Every year, someone asks me in the weeks preceding Palm Sunday: ‘What happened to Palm Sunday? How come we have Palm/Passion Sunday?’ Usually the sentiment behind the query is one of consternation: why do we so rush through Palm Sunday to arrive at Passion Sunday? What are the two events jammed together?
As I spent half an hour last night in the silent church strewing palms, throwing others in the aisle (yes, it’s OK to walk on them, they haven’t been blessed, and they truly are a sign of hospitality), I kept coming back to two thoughts that express to me the paradox of this morning: ashes and palms, and the words to the Bach chorale found in hymn 158, ‘Ah, holy Jesus, how hast thou offended, that man to judge thee hath in hate pretended?… Who brought this upon thee? Alas, my treason, Jesus, hath undone thee. Twas I, Lord Jesus, I it was denied thee: I crucified thee.’
First, ashes and palms. There’s nothing like Ash Wednesday, the beginning of Lent, and Palm Sunday to bring people out in droves. People want their palms as much as they want the ashes on their foreheads. Maybe it’s childhood recollections of the festive nature of waving palms around in the air, the one time that one could cut loose a bit, or maybe (as a child), it was having something sanctioned to play with during the liturgy. For whatever reason, people love their palms. When I used to strip the palms up at Saint Mary’s, I selected out the thin palms, remembering how I, as a child, always wanted the fat ones. Palms become the ashes that get crossed on our foreheads the following year on Ash Wednesday and so the cycle of death, crucifixion, resurrection and redemption continues, even as it comes full circle this morning.
It would be lovely to linger at Palm Sunday, to stop the liturgy with the reading of the procession into Jerusalem as we used to in the lectionary of the 1928 Prayer Book, because it’s a triumphant moment, it’s a moment of anticipation, it’s a moment of celebration. There are still those of us who remember that stopping point, but increasingly, the church is becoming populated by people who only know Palm/Passion Sunday as found in the current prayer book. Perhaps the day would make more sense if we were to observe it the way fourth-century pilgrims to Jerusalem did, namely, holding a procession with palms with stations along the way, and then breaking for a time certain before returning to the eucharist at which the focus was at the passion. What we are doing nowadays is consolidating time and that tends to bring on the confusion.
Besides, the progression of thought from palms to ashes to death and resurrection forms the basis for this day. After our brief moment of celebration, we listen to the passion gospel according to the gospel appointed for the year, in this case, from Luke. And that is where the English translation to Bach’s chorale comes into play because, in my mind, I am like those people in the crowd who once threw palms as a sign of hospitality and then just as quickly turned on Jesus and betrayed him.

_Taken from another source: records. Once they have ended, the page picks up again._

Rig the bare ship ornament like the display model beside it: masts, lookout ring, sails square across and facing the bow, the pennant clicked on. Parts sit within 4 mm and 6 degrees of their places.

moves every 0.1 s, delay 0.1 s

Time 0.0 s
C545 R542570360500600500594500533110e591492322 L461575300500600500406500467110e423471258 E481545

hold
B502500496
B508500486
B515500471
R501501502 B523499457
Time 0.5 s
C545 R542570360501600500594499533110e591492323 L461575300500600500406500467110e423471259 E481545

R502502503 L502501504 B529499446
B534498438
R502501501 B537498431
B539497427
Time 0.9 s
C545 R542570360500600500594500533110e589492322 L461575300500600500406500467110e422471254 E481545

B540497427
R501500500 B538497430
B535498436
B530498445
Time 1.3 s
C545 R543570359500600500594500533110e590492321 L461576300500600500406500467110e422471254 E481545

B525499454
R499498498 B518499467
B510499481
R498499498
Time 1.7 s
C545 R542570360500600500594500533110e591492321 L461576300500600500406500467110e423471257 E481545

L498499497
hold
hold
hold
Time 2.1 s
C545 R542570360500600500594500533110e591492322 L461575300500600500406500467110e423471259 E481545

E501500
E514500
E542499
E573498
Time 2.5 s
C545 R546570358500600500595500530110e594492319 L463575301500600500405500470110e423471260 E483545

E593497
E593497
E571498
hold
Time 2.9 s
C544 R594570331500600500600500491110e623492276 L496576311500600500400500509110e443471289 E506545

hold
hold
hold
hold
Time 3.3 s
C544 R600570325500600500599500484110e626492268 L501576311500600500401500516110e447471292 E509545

Nancy Roth in her book of meditations on selected hymns, writes of hymn 158:
‘Was it really you and I who caused Jesus’ death?

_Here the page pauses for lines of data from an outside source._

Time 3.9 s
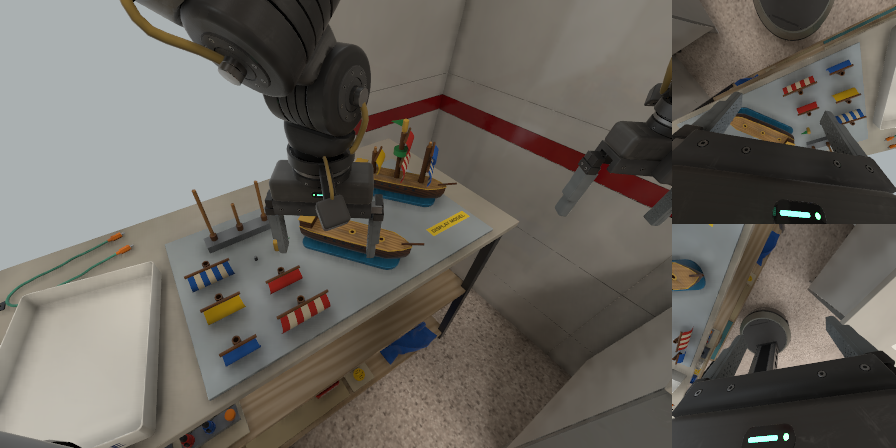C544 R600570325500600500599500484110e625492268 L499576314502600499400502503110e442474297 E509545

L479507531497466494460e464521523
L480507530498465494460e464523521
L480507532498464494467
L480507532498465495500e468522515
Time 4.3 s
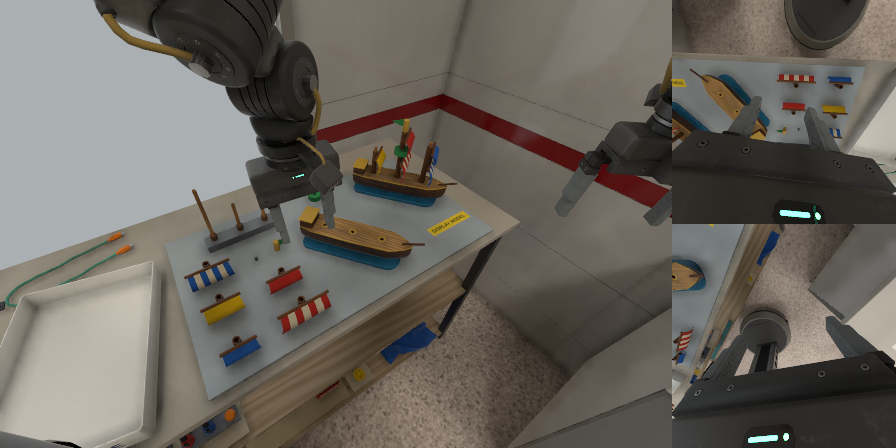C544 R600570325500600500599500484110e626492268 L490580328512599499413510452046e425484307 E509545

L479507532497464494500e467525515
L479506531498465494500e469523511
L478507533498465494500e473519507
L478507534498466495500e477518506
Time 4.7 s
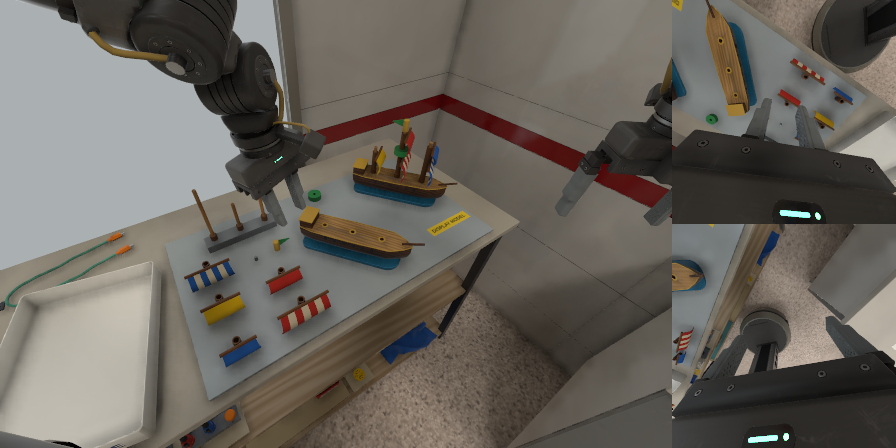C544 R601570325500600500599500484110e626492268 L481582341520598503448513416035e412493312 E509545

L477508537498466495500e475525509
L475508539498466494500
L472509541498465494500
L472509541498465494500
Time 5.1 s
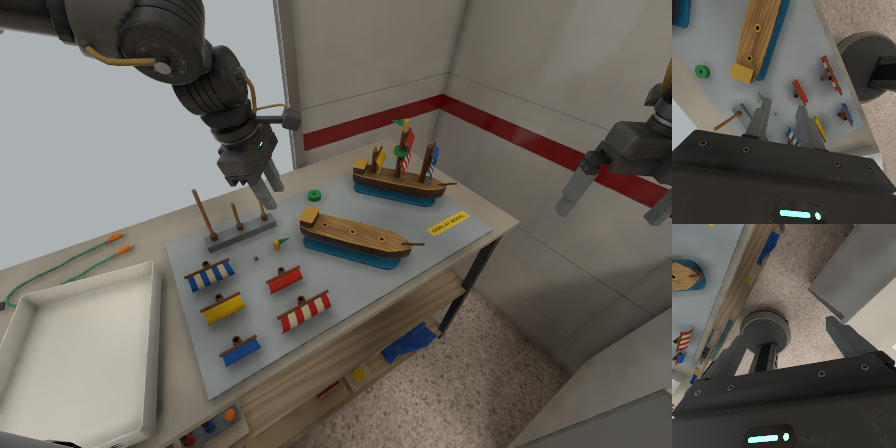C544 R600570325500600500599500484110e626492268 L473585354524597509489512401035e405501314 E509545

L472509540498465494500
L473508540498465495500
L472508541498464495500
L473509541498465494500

‘In our era, we have moved so far from the point of view in [this] hymn that we often do not take responsibility even for our own sins, much less the corporate sinfulness of humankind. We seek excuses for ourselves and for others, refusing to name the truth: “We have sinned against you in thought, word, and deed, by what we have done, and by what we have left undone.”
‘As a result, we have difficulty in dealing with the evil around us. Whether conflict is international, national, local, or familial, we tend to “demonize” our adversaries, rather than acknowledge the complexity of social, political, and historical reality or the fact that those with whom we do not agree are human beings made in the image of God.
‘[…] When we have recognized our violations of love, however small, we will realize that each of us does, indeed, have the capacity for evil. To say “I crucified thee” may be going too far. But the sum total of those things which estrange each human being from God adds up to the destructive power that creates wars, cruelty and crucifixion.’
I think then, that some of people’s discomfort with Passion Sunday lies in our confrontation with this capacity. Perhaps that is why people simply want to linger with Palm Sunday and not get to the Passion part just so quickly — after all, it will be with us soon enough on Good Friday. And some of us skip it altogether and won’t return here until next Sunday when a lifetime journey will have passed within these walls.
Roth continues: ‘To recognize that such a capacity exists in each of us is the first step in healing and reconciliation. As we stand at the foot of the cross, we see both the effects of sin, and its remedy. Forgiven by the victim, we need no longer be victims of our guilt, but may go forward in life, absolved and healed.’ (1)
Allow yourself to inhabit the paradox of this morning — the festive palms, a symbol of welcome, and the confrontation of our capacity to do harm to one another, consciously or unconsciously. We can live in the paradox because we have already been forgiven and redeemed.
And then, having made your way through the internal chaos that this day sometimes brings, come walk with us the rest of the week to Easter Sunday because it will begin to make more sense as it unfolds over seven days.
END NOTE
(1) Nancy Roth, Awake, My Soul! Meditating on Hymns for Year B (New York, NY: Church Publishing Incorporated, 1999), 107-8.